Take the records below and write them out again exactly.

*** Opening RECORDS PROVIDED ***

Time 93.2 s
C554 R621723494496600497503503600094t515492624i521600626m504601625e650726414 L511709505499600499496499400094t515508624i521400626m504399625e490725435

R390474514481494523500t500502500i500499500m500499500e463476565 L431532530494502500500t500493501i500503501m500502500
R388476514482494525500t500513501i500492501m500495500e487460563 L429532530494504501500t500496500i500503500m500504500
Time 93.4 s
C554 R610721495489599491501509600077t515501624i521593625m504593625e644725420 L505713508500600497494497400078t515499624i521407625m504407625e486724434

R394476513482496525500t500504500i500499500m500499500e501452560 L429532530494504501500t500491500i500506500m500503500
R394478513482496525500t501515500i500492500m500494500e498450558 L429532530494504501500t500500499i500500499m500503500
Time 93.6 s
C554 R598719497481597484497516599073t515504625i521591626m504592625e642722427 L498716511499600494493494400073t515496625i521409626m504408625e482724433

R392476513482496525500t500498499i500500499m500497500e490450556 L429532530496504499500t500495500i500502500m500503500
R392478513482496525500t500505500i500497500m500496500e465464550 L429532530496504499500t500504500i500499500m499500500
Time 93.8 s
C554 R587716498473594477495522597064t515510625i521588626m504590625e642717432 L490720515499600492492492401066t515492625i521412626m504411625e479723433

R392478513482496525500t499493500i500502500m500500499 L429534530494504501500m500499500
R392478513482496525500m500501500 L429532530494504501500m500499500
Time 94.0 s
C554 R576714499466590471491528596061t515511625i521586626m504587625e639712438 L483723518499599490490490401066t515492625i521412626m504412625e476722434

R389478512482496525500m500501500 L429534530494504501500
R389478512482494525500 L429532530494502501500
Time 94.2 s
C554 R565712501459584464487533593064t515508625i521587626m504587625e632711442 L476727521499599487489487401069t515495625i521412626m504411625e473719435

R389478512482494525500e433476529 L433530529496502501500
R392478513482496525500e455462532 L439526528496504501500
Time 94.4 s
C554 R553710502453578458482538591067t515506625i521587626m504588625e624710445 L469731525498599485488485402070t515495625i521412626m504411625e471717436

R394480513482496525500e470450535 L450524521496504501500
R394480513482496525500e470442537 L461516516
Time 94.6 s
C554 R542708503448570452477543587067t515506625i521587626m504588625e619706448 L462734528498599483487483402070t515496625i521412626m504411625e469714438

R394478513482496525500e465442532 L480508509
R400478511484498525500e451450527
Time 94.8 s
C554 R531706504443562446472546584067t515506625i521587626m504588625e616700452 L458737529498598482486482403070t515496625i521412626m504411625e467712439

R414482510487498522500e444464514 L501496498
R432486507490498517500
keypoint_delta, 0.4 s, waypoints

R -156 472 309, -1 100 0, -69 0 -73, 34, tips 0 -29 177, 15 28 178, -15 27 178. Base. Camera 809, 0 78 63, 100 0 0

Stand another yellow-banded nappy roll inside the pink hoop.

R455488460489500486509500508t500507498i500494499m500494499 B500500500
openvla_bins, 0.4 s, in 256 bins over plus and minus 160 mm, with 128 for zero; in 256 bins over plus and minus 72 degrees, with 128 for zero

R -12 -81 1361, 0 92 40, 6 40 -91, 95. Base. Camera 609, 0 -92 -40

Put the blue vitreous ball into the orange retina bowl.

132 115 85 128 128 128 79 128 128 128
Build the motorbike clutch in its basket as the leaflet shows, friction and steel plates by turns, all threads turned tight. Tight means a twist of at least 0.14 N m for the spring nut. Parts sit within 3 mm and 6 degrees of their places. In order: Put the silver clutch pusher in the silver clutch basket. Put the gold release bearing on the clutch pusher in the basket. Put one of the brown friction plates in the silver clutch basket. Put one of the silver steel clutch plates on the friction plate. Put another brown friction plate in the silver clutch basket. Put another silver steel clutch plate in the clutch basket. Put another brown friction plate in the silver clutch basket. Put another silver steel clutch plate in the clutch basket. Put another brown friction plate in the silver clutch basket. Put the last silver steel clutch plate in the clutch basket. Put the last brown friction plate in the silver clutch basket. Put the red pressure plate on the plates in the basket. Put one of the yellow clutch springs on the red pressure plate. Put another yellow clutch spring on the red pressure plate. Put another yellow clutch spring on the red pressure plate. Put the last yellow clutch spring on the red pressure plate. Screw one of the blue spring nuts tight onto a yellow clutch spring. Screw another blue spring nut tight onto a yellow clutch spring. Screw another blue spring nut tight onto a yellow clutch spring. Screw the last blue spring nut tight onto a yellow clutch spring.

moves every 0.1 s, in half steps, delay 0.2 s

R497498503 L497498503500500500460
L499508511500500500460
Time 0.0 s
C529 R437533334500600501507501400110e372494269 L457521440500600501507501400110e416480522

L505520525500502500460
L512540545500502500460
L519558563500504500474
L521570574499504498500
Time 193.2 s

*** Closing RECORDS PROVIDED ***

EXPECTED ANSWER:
Time 93.2 s
C554 R621723494496600497503503600094t515492624i521600626m504601625e650726414 L511709505499600499496499400094t515508624i521400626m504399625e490725435

R390474514481494523500t500502500i500499500m500499500e463476565 L431532530494502500500t500493501i500503501m500502500
R388476514482494525500t500513501i500492501m500495500e487460563 L429532530494504501500t500496500i500503500m500504500
Time 93.4 s
C554 R610721495489599491501509600077t515501624i521593625m504593625e644725420 L505713508500600497494497400078t515499624i521407625m504407625e486724434

R394476513482496525500t500504500i500499500m500499500e501452560 L429532530494504501500t500491500i500506500m500503500
R394478513482496525500t501515500i500492500m500494500e498450558 L429532530494504501500t500500499i500500499m500503500
Time 93.6 s
C554 R598719497481597484497516599073t515504625i521591626m504592625e642722427 L498716511499600494493494400073t515496625i521409626m504408625e482724433

R392476513482496525500t500498499i500500499m500497500e490450556 L429532530496504499500t500495500i500502500m500503500
R392478513482496525500t500505500i500497500m500496500e465464550 L429532530496504499500t500504500i500499500m499500500
Time 93.8 s
C554 R587716498473594477495522597064t515510625i521588626m504590625e642717432 L490720515499600492492492401066t515492625i521412626m504411625e479723433

R392478513482496525500t499493500i500502500m500500499 L429534530494504501500m500499500
R392478513482496525500m500501500 L429532530494504501500m500499500
Time 94.0 s
C554 R576714499466590471491528596061t515511625i521586626m504587625e639712438 L483723518499599490490490401066t515492625i521412626m504412625e476722434

R389478512482496525500m500501500 L429534530494504501500
R389478512482494525500 L429532530494502501500
Time 94.2 s
C554 R565712501459584464487533593064t515508625i521587626m504587625e632711442 L476727521499599487489487401069t515495625i521412626m504411625e473719435

R389478512482494525500e433476529 L433530529496502501500
R392478513482496525500e455462532 L439526528496504501500
Time 94.4 s
C554 R553710502453578458482538591067t515506625i521587626m504588625e624710445 L469731525498599485488485402070t515495625i521412626m504411625e471717436

R394480513482496525500e470450535 L450524521496504501500
R394480513482496525500e470442537 L461516516
Time 94.6 s
C554 R542708503448570452477543587067t515506625i521587626m504588625e619706448 L462734528498599483487483402070t515496625i521412626m504411625e469714438

R394478513482496525500e465442532 L480508509
R400478511484498525500e451450527
Time 94.8 s
C554 R531706504443562446472546584067t515506625i521587626m504588625e616700452 L458737529498598482486482403070t515496625i521412626m504411625e467712439

R414482510487498522500e444464514 L501496498
R432486507490498517500
keypoint_delta, 0.4 s, waypoints

R -156 472 309, -1 100 0, -69 0 -73, 34, tips 0 -29 177, 15 28 178, -15 27 178. Base. Camera 809, 0 78 63, 100 0 0

Stand another yellow-banded nappy roll inside the pink hoop.

R455488460489500486509500508t500507498i500494499m500494499 B500500500
openvla_bins, 0.4 s, in 256 bins over plus and minus 160 mm, with 128 for zero; in 256 bins over plus and minus 72 degrees, with 128 for zero

R -12 -81 1361, 0 92 40, 6 40 -91, 95. Base. Camera 609, 0 -92 -40

Put the blue vitreous ball into the orange retina bowl.

132 115 85 128 128 128 79 128 128 128
Build the motorbike clutch in its basket as the leaflet shows, friction and steel plates by turns, all threads turned tight. Tight means a twist of at least 0.14 N m for the spring nut. Parts sit within 3 mm and 6 degrees of their places. In order: Put the silver clutch pusher in the silver clutch basket. Put the gold release bearing on the clutch pusher in the basket. Put one of the brown friction plates in the silver clutch basket. Put one of the silver steel clutch plates on the friction plate. Put another brown friction plate in the silver clutch basket. Put another silver steel clutch plate in the clutch basket. Put another brown friction plate in the silver clutch basket. Put another silver steel clutch plate in the clutch basket. Put another brown friction plate in the silver clutch basket. Put the last silver steel clutch plate in the clutch basket. Put the last brown friction plate in the silver clutch basket. Put the red pressure plate on the plates in the basket. Put one of the yellow clutch springs on the red pressure plate. Put another yellow clutch spring on the red pressure plate. Put another yellow clutch spring on the red pressure plate. Put the last yellow clutch spring on the red pressure plate. Screw one of the blue spring nuts tight onto a yellow clutch spring. Screw another blue spring nut tight onto a yellow clutch spring. Screw another blue spring nut tight onto a yellow clutch spring. Screw the last blue spring nut tight onto a yellow clutch spring.

moves every 0.1 s, in half steps, delay 0.2 s

R497498503 L497498503500500500460
L499508511500500500460
Time 0.0 s
C529 R437533334500600501507501400110e372494269 L457521440500600501507501400110e416480522

L505520525500502500460
L512540545500502500460
L519558563500504500474
L521570574499504498500
Time 193.2 s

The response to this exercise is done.